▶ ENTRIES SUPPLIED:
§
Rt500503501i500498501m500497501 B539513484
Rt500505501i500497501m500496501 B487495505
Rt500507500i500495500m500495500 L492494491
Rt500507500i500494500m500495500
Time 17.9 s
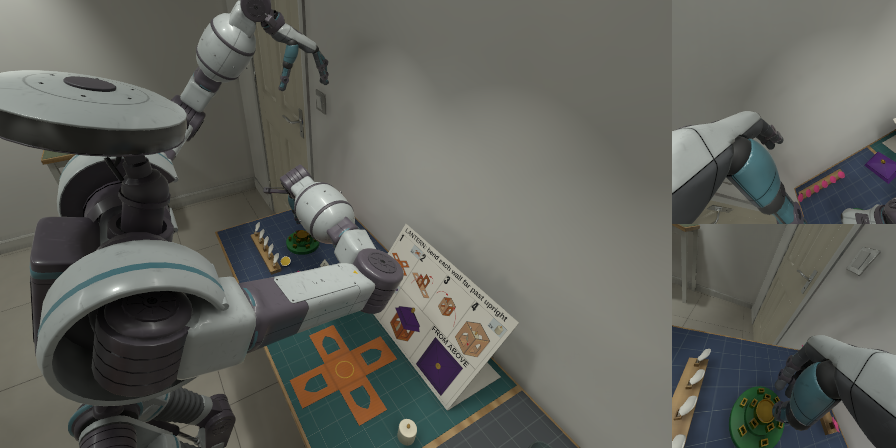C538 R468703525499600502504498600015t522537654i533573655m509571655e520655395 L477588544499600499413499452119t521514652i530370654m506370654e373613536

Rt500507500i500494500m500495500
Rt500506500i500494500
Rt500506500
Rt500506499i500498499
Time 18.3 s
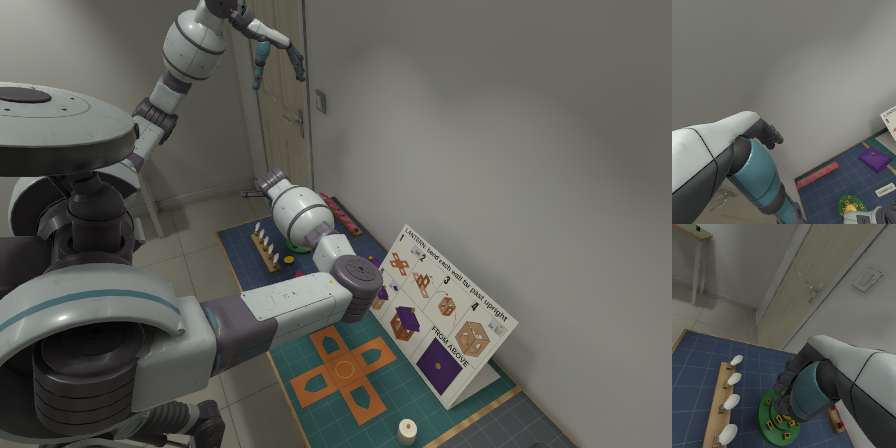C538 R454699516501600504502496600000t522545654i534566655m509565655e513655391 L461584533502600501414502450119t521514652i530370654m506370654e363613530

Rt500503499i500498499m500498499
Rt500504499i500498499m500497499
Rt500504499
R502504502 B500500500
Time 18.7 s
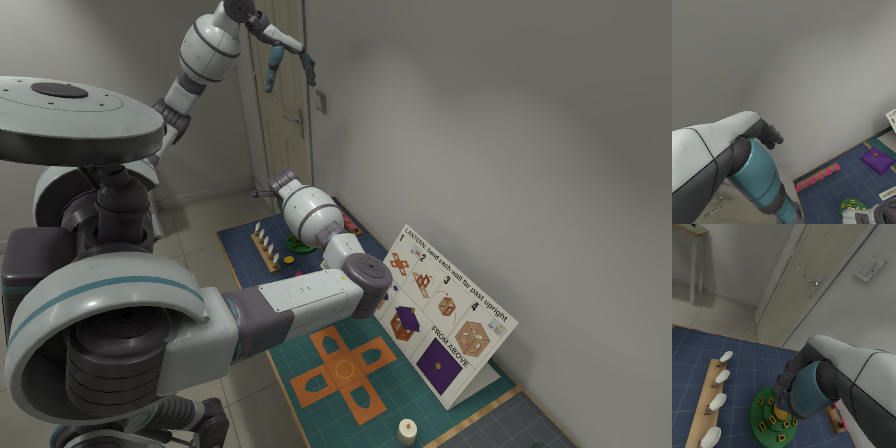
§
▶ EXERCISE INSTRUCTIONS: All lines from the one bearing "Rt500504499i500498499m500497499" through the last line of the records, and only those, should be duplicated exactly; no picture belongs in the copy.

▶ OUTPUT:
Rt500504499i500498499m500497499
Rt500504499
R502504502 B500500500
Time 18.7 s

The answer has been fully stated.